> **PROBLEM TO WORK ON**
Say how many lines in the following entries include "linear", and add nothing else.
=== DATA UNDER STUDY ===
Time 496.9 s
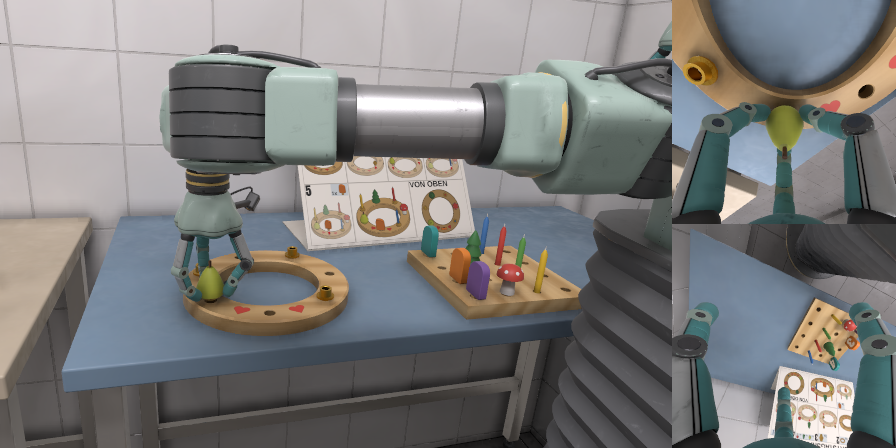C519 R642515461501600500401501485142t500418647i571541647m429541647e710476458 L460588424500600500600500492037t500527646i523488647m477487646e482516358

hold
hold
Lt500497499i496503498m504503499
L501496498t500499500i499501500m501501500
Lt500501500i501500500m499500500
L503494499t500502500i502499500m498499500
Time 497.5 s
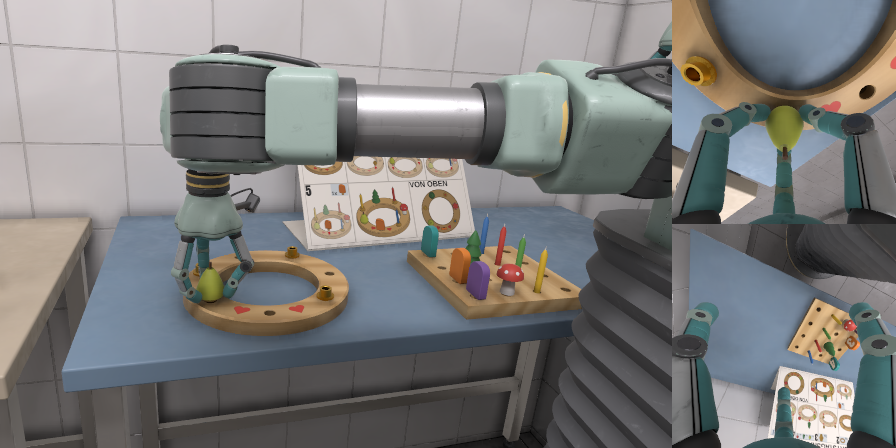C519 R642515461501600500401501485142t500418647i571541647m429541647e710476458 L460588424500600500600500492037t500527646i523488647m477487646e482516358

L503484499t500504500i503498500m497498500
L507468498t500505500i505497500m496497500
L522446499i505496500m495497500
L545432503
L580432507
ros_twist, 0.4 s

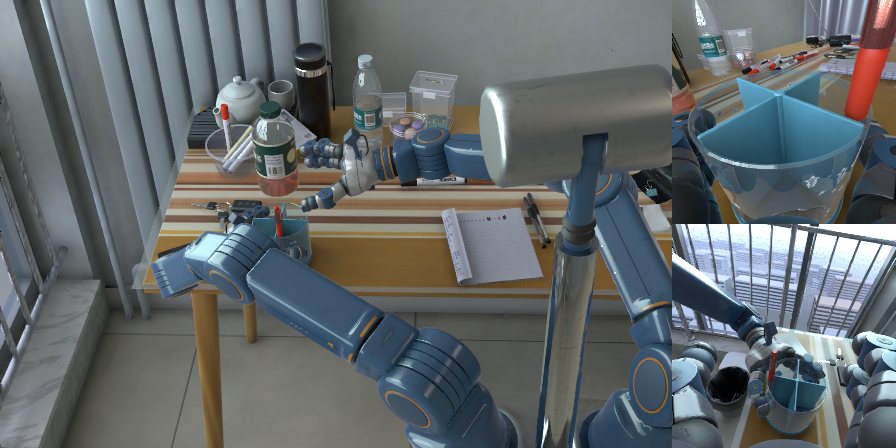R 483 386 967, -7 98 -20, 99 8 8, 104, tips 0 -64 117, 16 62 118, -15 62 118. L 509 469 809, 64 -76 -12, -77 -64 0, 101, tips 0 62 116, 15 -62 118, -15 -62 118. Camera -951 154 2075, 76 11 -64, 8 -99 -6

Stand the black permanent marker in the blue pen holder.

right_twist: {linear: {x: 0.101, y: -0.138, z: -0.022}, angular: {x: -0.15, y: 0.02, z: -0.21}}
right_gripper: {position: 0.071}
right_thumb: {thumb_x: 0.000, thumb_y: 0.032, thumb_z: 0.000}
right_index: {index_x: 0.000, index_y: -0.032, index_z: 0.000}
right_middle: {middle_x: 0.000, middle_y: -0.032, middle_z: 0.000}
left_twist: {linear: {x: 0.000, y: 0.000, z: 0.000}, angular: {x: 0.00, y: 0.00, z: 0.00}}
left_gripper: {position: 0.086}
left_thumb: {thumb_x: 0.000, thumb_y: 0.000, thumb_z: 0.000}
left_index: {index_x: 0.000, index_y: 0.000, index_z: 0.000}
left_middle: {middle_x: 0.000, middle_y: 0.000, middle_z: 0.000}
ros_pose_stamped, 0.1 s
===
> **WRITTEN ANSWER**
2